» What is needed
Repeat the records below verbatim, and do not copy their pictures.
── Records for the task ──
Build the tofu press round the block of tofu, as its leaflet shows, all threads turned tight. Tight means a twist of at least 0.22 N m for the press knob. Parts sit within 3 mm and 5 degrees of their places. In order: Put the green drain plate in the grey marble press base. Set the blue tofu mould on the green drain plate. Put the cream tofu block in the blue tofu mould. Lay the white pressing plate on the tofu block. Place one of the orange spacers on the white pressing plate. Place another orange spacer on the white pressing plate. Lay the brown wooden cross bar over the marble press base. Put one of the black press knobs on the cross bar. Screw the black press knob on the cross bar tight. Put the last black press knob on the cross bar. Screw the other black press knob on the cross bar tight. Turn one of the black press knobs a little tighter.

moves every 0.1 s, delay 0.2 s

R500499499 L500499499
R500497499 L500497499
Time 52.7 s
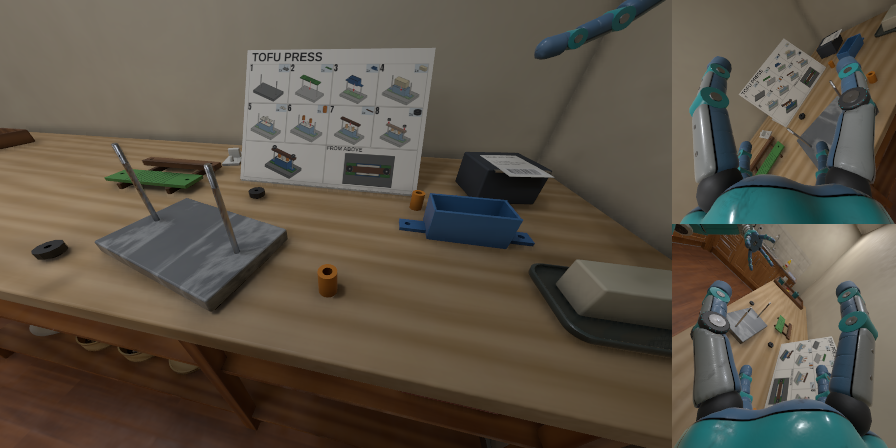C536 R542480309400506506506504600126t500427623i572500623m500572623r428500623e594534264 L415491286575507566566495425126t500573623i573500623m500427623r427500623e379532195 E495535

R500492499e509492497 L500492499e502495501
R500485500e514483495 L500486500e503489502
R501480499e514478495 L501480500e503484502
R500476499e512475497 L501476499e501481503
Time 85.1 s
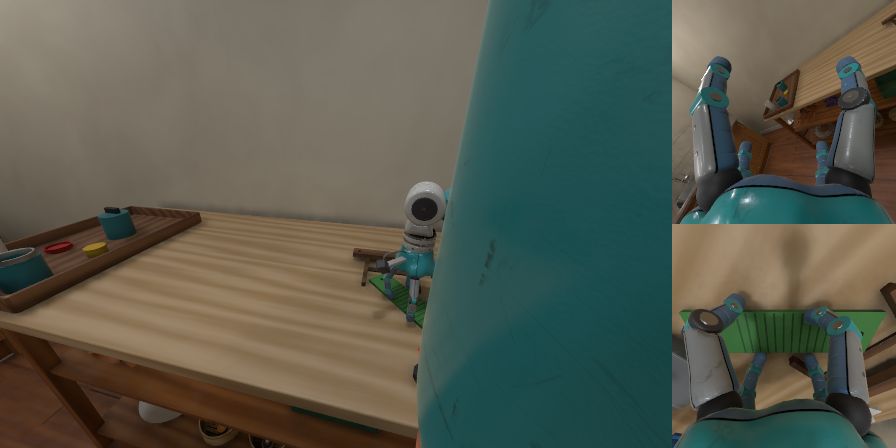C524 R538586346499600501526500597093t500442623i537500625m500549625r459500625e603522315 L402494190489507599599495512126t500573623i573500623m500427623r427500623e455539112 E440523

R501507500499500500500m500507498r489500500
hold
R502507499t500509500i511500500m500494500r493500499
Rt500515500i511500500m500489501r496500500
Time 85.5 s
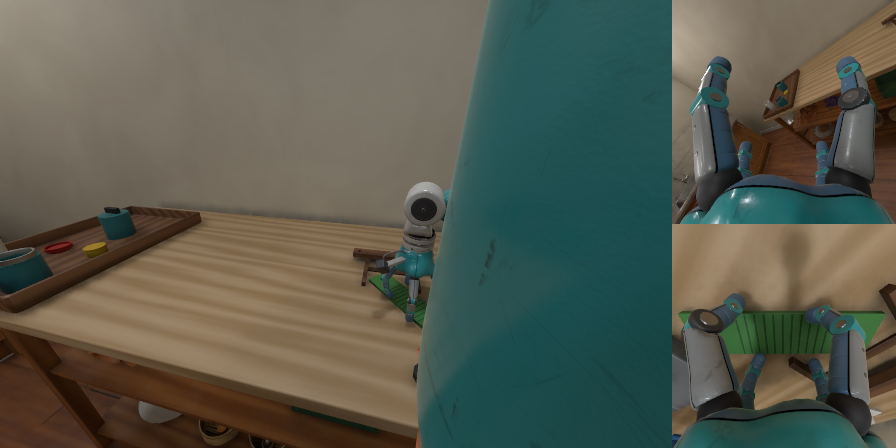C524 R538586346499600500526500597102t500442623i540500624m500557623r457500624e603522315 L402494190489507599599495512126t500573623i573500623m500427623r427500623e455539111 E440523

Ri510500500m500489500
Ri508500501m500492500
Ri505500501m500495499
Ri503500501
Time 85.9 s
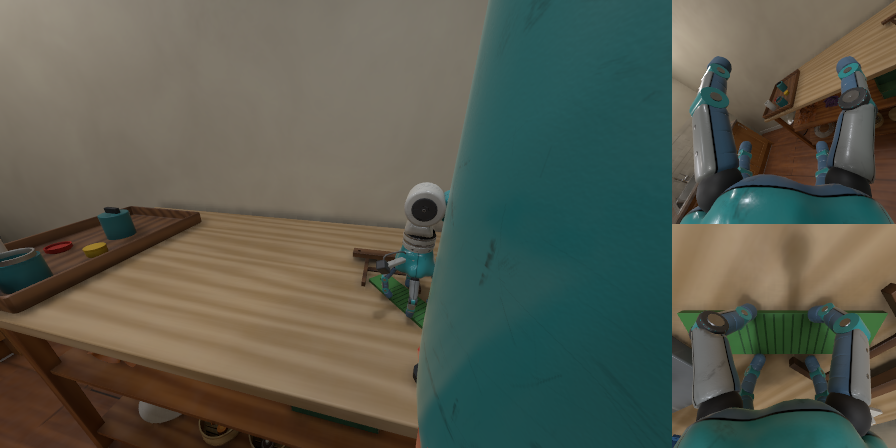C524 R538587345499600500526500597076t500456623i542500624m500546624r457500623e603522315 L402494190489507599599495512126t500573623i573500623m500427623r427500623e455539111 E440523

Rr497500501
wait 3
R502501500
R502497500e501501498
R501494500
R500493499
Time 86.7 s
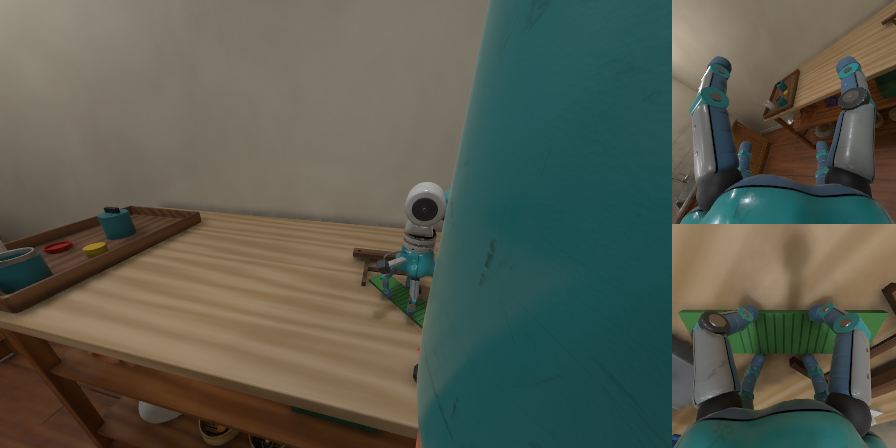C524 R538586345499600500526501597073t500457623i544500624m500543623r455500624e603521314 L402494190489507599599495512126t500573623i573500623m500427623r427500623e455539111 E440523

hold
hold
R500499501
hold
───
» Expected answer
Build the tofu press round the block of tofu, as its leaflet shows, all threads turned tight. Tight means a twist of at least 0.22 N m for the press knob. Parts sit within 3 mm and 5 degrees of their places. In order: Put the green drain plate in the grey marble press base. Set the blue tofu mould on the green drain plate. Put the cream tofu block in the blue tofu mould. Lay the white pressing plate on the tofu block. Place one of the orange spacers on the white pressing plate. Place another orange spacer on the white pressing plate. Lay the brown wooden cross bar over the marble press base. Put one of the black press knobs on the cross bar. Screw the black press knob on the cross bar tight. Put the last black press knob on the cross bar. Screw the other black press knob on the cross bar tight. Turn one of the black press knobs a little tighter.

moves every 0.1 s, delay 0.2 s

R500499499 L500499499
R500497499 L500497499
Time 52.7 s
C536 R542480309400506506506504600126t500427623i572500623m500572623r428500623e594534264 L415491286575507566566495425126t500573623i573500623m500427623r427500623e379532195 E495535

R500492499e509492497 L500492499e502495501
R500485500e514483495 L500486500e503489502
R501480499e514478495 L501480500e503484502
R500476499e512475497 L501476499e501481503
Time 85.1 s
C524 R538586346499600501526500597093t500442623i537500625m500549625r459500625e603522315 L402494190489507599599495512126t500573623i573500623m500427623r427500623e455539112 E440523

R501507500499500500500m500507498r489500500
hold
R502507499t500509500i511500500m500494500r493500499
Rt500515500i511500500m500489501r496500500
Time 85.5 s
C524 R538586346499600500526500597102t500442623i540500624m500557623r457500624e603522315 L402494190489507599599495512126t500573623i573500623m500427623r427500623e455539111 E440523

Ri510500500m500489500
Ri508500501m500492500
Ri505500501m500495499
Ri503500501
Time 85.9 s
C524 R538587345499600500526500597076t500456623i542500624m500546624r457500623e603522315 L402494190489507599599495512126t500573623i573500623m500427623r427500623e455539111 E440523

Rr497500501
wait 3
R502501500
R502497500e501501498
R501494500
R500493499
Time 86.7 s
C524 R538586345499600500526501597073t500457623i544500624m500543623r455500624e603521314 L402494190489507599599495512126t500573623i573500623m500427623r427500623e455539111 E440523

hold
hold
R500499501
hold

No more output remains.